Title II. Promoting effective disclosure of campaign-related activity
Covered organizations include corporations, labor unions, and internal revenue code designated 501, and 527 groups.

Subtitle A
Sec. 201Independent expenditures

  • Expands the definition of independent expenditure to include express advocacy and the functional equivalent of express advocacy. If a reasonable person interprets a communication as clearly supporting or opposing a candidate it is considered express advocacy.
  • Institutes a 24-hour reporting period for expenditures greater than $10,000 occurring more than 20 days before an election and expenditures greater than $1,000 within 20 days before an election.

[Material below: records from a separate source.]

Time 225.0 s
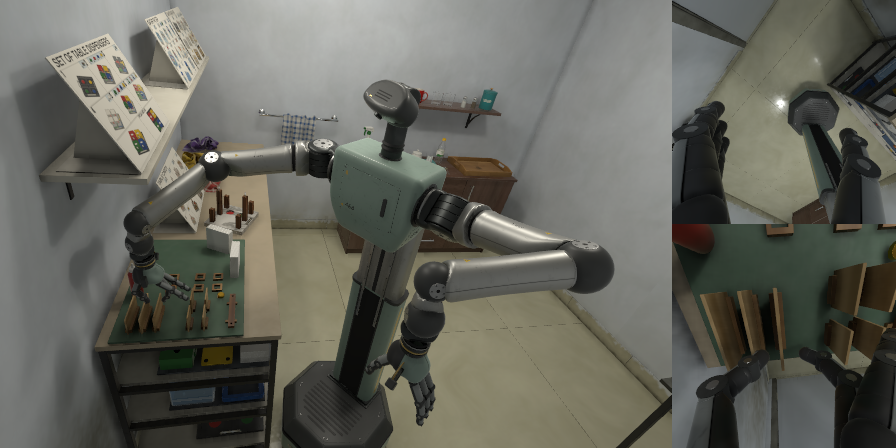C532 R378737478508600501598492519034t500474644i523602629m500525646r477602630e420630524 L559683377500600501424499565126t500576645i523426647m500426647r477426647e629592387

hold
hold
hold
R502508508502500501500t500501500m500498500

Sec. 202. Electioneering communications

  • Expands the period that a communication is considered as electioneering communications from 60 days to 120 days. This will go into effect the day following enactment of this bill.
  • Requires that reports include the names and whether the communications are meant to support or oppose such candidates. 

Subtitle B
Sec. 211. Improved disbursement reporting requirements

  • If a covered organization makes an independent expenditure exceeding $10,000 in a calendar year the following additional information will be required:
  1. The identification of each person who made a payment equal to or greater than $600 in an aggregated amount to the covered organization during the period reported for campaign-related activity.
  2. Whether or not individuals, as described above, designated that their donation or payment be used for a specific election or candidate. If so, then the name of the election or candidate involved. If payment was designated for a specific public independent expenditure, then a description of the expenditure is required.
  3. The identification of each person who made unrestricted donor payments in an aggregate amount greater or equal to $600, if disbursements made by the organization for public independent expenditures were not made from the organization’s Campaign-Related Activity Account.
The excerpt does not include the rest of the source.